When some lithium manganate is produced and prepared, the raw materials used by the lithium manganate cannot accelerate the production efficiency and time of the lithium manganate, the production and preparation of the lithium manganate are affected, the performance of the produced lithium manganate is unsatisfactory, and the production steps of the lithium manganate are complicated, so that the method for producing the lithium manganate by using the composite raw materials is urgently needed to be researched and developed.
Disclosure of Invention
The invention aims to provide a method for producing lithium manganate by using a composite raw material, which aims to solve the problems that the production efficiency and time of the raw material used for the lithium manganate cannot be accelerated, the performance of the lithium manganate is not ideal, and the production steps are relatively complicated.

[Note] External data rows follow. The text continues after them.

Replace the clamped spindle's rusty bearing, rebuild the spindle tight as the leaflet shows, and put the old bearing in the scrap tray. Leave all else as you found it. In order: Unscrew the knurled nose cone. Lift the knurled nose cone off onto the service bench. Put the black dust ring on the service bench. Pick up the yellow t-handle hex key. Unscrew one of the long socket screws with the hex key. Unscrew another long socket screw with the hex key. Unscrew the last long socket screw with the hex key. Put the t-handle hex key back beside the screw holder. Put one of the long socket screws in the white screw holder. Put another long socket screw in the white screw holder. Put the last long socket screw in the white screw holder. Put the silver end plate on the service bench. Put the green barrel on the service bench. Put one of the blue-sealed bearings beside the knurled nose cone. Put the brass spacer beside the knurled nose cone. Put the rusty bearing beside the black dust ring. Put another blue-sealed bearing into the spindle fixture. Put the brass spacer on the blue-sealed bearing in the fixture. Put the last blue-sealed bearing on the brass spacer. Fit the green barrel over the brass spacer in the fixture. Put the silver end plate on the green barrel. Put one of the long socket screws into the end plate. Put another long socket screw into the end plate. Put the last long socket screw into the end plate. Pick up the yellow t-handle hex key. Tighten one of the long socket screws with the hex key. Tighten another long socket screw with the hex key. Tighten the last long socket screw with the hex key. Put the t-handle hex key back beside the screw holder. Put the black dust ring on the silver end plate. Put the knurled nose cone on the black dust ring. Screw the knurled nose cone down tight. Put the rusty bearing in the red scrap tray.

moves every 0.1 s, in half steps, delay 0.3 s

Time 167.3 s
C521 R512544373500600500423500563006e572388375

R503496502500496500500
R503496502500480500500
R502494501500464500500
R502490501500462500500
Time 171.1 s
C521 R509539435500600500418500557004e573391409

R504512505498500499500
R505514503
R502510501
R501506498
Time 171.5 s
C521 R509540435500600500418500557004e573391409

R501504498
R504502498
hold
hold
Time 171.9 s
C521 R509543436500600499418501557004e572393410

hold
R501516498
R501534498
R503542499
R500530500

The technical scheme of the invention is as follows: a method for producing lithium manganate by using composite raw materials comprises the following steps:
s1, preparing raw materials: 20-30 parts of lithium compound, 10-20 parts of manganese dioxide, 5-15 parts of electrolytic manganese dioxide and 5-10 parts of vinylene carbonate;
s2, doping electrolytic manganese dioxide: putting manganese dioxide into a holding tank, adding electrolytic manganese dioxide into the manganese dioxide to obtain a primary manganese source material, and processing the mixed primary manganese source material into superfine grinding powder by using a ball mill type fine grinding machine to obtain manganese source powder;
s3, mixing powder: mixing manganese source powder and a lithium compound in a clean vessel and heating for a period of time to obtain a mixture;
s4, blending and processing: adding a certain proportion of aqueous solution and vinylene carbonate into the mixture, and then stirring the mixture in a sealed kettle to obtain a blending material;
s5, pressure evaporation treatment: under the condition of certain pressure, the blending material is treated by rotary evaporation to be made into viscous material;
s6, spray drying: drying the viscous material by using a spray dryer, and preserving the heat of the dried material after a period of time;
s7, granulation roasting: granulating the materials by using a granulator to obtain a lithium manganate material with an intact structure, putting the lithium manganate material into a roasting machine body for roasting to obtain the finally produced lithium manganate, and transferring the lithium manganate to a storage room for later use.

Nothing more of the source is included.